“I am not asked to make a sacrifice”

[Please note: ACIM passages quoted in this article reference the Foundation for Inner Peace (FIP) Edition.]

First off, I want to apologize for being away for so long. I’ve had quite a lengthy illness, which the rest of my family here got, but I got worse! That’s why we had no CCC classes last month and why I’ve been so silent here. I’m feeling much better now and as a result am getting back on track with my practice, and I wanted to share a bit about how it’s going today. I’m doing Lesson 343 today:

“I  am not asked to make a sacrifice
To find the mercy and the peace of God.”

I find myself relating to this lesson in a way I haven’t before, and it’s really because of a single observation.
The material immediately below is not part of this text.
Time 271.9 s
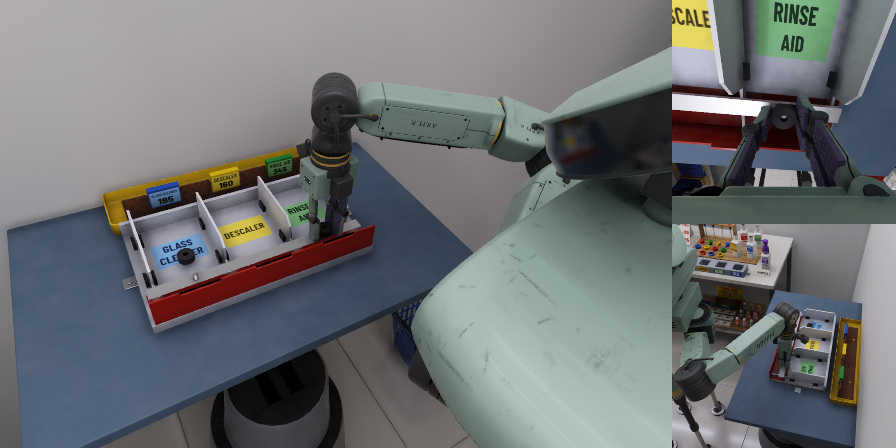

This morning I realized that I see every little thing that I’m asked to do “to find the mercy and the peace of God” to be a sacrifice. Pausing for a practice period. Saying the prayer for this lesson. Forgiving other people. Giving to other people. Dispelling wandering thoughts when I meditate. Asking for guidance. All of it seems like a sacrifice. Now I know it’s not really, but that hasn’t kept it from feeling that way on an emotional level. When I think of getting to God I feel this enormous sense of payment. It feels like purchasing the world’s most expensive car when you’re poor.

What came to me today is that this is really a problem of mislabeling. I’ve labeled all those things I mentioned above as sacrifice. And I’ve labeled the things I would do instead as pleasure, as kindness to myself. That simple act of mislabeling makes a huge difference. Those labels become self-fulfilling: I call practice a drudgery and so I (at least partly) experience it as drudgery.
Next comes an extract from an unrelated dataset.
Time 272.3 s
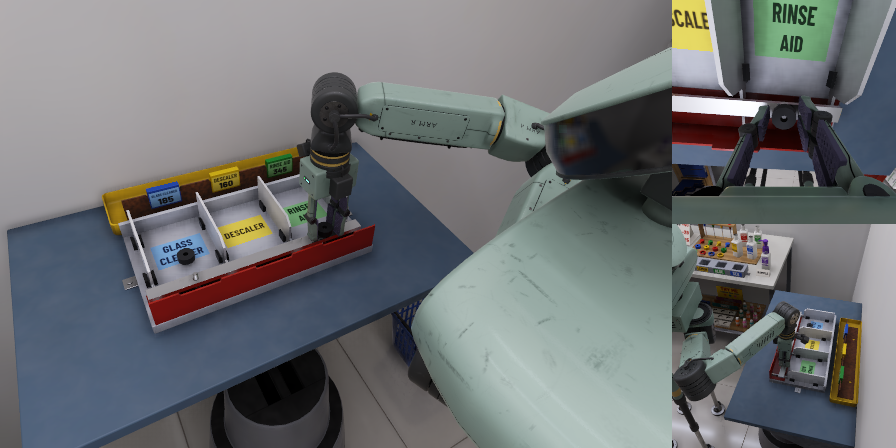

So today I’ve been trying to label all the elements of the Course’s program as a kindness to myself. I’ve been trying to see them all as joyous acts of laying hold of the mercy and the peace of God for free. So far it’s had two effects. One is that I’ve been keeping with the practice really well. My usual ambivalence seems gone. The other is that I am finding the thought that there’s nothing to sacrifice in order to find God to be an astonishing thought. How incredible! Could it really be true? Is it possible that there is absolutely no cost, nothing (real) to give up, in order to find God? What a deal! Why have I been doing so much procrastinating on the journey home?